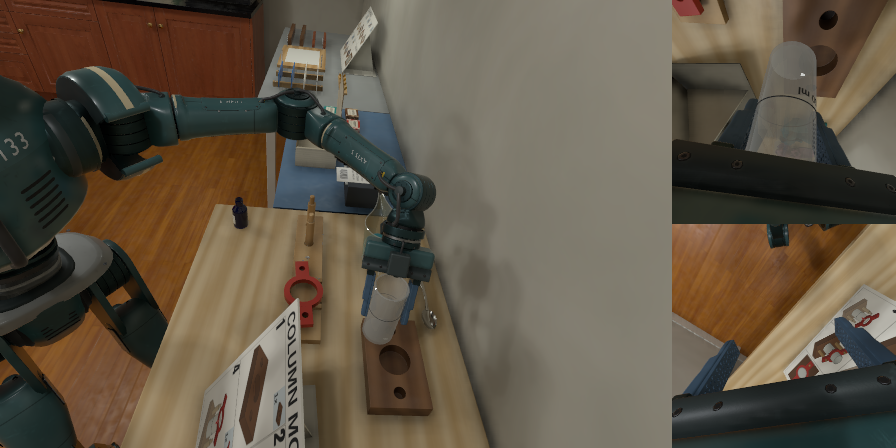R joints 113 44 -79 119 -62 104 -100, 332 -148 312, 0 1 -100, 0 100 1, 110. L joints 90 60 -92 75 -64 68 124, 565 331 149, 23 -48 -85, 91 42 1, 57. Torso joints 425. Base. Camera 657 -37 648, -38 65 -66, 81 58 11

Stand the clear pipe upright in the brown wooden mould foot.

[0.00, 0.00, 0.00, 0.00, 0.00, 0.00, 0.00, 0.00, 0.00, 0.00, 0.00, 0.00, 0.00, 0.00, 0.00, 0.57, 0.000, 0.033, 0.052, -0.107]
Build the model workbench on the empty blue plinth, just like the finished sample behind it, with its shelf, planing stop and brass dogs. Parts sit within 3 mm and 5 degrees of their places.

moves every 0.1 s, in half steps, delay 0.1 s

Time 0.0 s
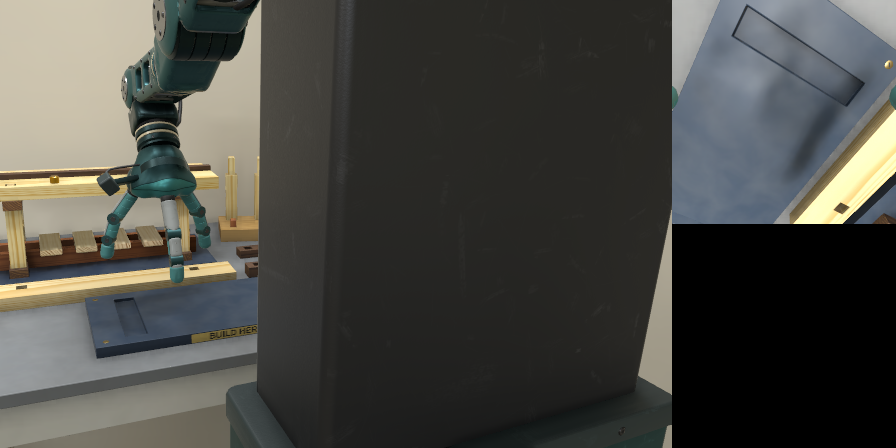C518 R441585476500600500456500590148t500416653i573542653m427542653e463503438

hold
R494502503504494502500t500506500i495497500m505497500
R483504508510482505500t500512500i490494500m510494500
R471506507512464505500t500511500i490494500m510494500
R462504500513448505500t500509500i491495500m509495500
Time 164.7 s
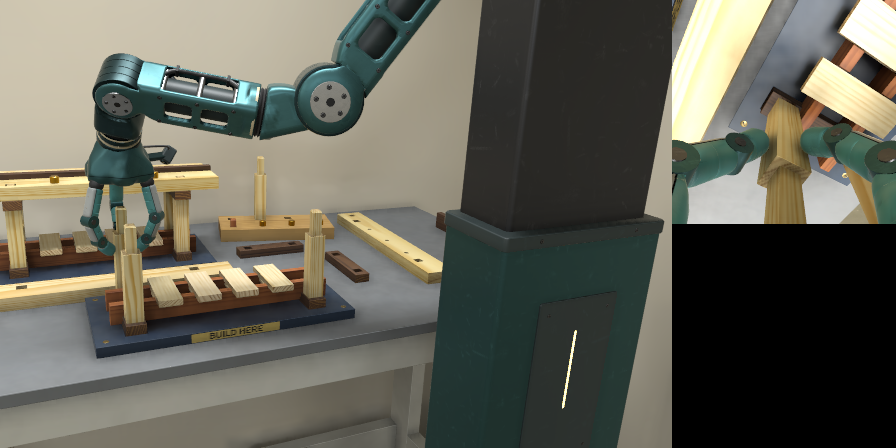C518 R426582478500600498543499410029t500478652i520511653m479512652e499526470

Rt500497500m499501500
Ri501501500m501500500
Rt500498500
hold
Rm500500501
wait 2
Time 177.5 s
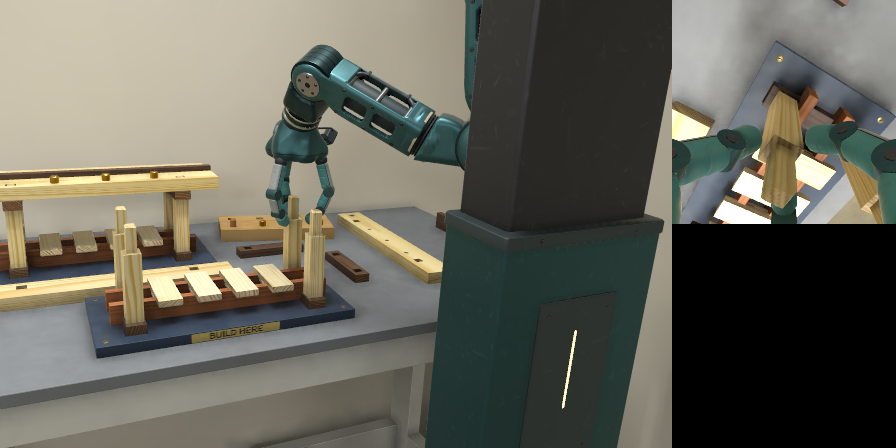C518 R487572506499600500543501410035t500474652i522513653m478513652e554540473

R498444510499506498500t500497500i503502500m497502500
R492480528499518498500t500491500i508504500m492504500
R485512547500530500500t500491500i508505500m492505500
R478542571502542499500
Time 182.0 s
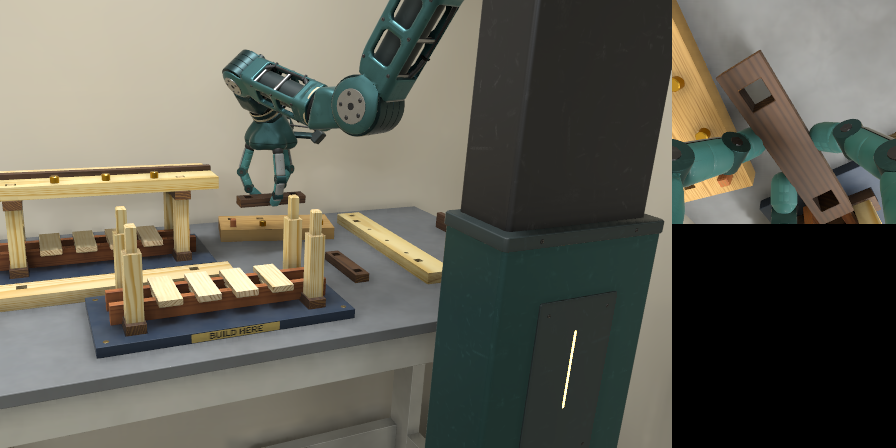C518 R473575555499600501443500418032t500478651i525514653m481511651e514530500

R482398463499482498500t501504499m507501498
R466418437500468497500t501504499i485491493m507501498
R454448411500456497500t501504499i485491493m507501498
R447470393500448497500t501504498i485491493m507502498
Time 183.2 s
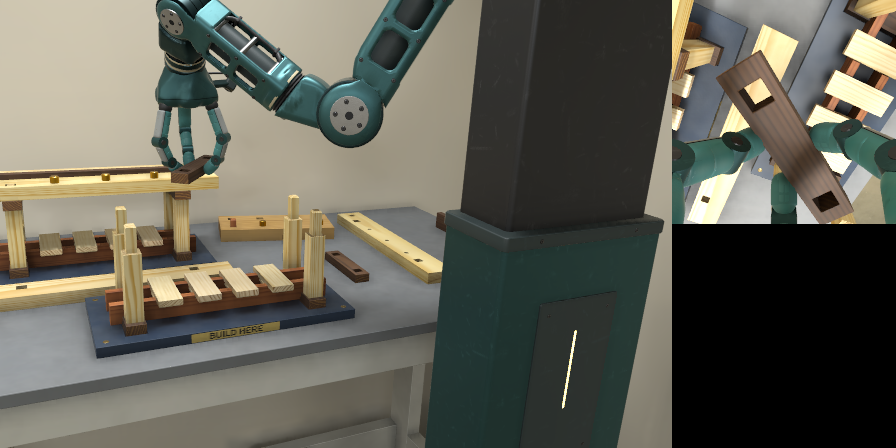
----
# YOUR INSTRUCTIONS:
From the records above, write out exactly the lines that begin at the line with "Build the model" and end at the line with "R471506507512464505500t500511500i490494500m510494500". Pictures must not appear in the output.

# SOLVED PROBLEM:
Build the model workbench on the empty blue plinth, just like the finished sample behind it, with its shelf, planing stop and brass dogs. Parts sit within 3 mm and 5 degrees of their places.

moves every 0.1 s, in half steps, delay 0.1 s

Time 0.0 s
C518 R441585476500600500456500590148t500416653i573542653m427542653e463503438

hold
R494502503504494502500t500506500i495497500m505497500
R483504508510482505500t500512500i490494500m510494500
R471506507512464505500t500511500i490494500m510494500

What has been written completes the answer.